There are many things that can be done working from home. A few of them is listed below that will give you a general idea about the benefits of this concept.

This is the most common and highly preferred job that Women & Men like doing. Since in today's competitive world both the parents have to work they need a secure place to leave behind their children who will take care of them and parents can also relax without being worried all the time. In this job you don't require any degree or qualifications. You only have to know how to take care of children. Parents are happy to pay handsome salary and you can also earn a lot without putting too much of an effort.

For those who have a garden or an open space at your disposal and are also interested in gardening can go for this method of earning money. If given proper time and efforts nursery business can flourish very well and you will earn handsomely. But just as all jobs establishing it will be a bit difficult but the end results are outstanding.
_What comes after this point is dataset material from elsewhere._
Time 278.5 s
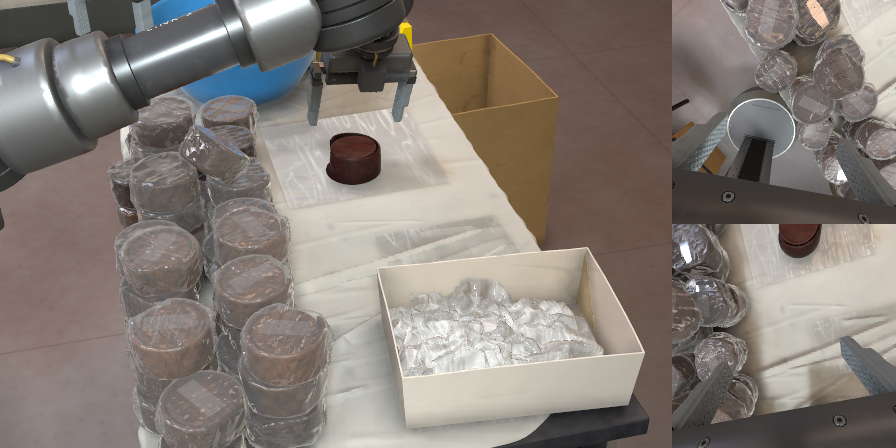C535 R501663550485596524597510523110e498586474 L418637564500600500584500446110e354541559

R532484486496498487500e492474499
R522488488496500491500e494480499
Freelance can be in different wings. Either you can be a freelance reporter or a freelance photographer. You can also do designing or be in the advertising field doing project on your own. Being independent and working independently will depend on your field of work and the availability of its worth in the market. If you like doing jewellery designing you can do that at home totally independently. You can also work on freelancing as a marketing executive working from home. Wanna know more, email us on workfromhome.otr214427@gmail.com and we will send you information on how you can actually work as a marketing freelancer.

Internet related work
This is a very vast field and here sky is the limit. All you need is a computer and Internet facility. Whatever field you are into work at home is perfect match in the software field. You can match your time according to your convenience and complete whatever projects you get. To learn more about how to work from home, contact us today on workfromhome.otr214427@gmail.comand our team will get you started on some excellent work from home projects.

Diet food
Since now a days Women & Men are more conscious of the food that they eat hence they prefer to have homemade low cal food and if you can start supplying low cal food to various offices then it will be a very good source of income and not too much of efforts. You can hire a few ladies who will help you out and this can be a good business.

Thus think over this concept and go ahead.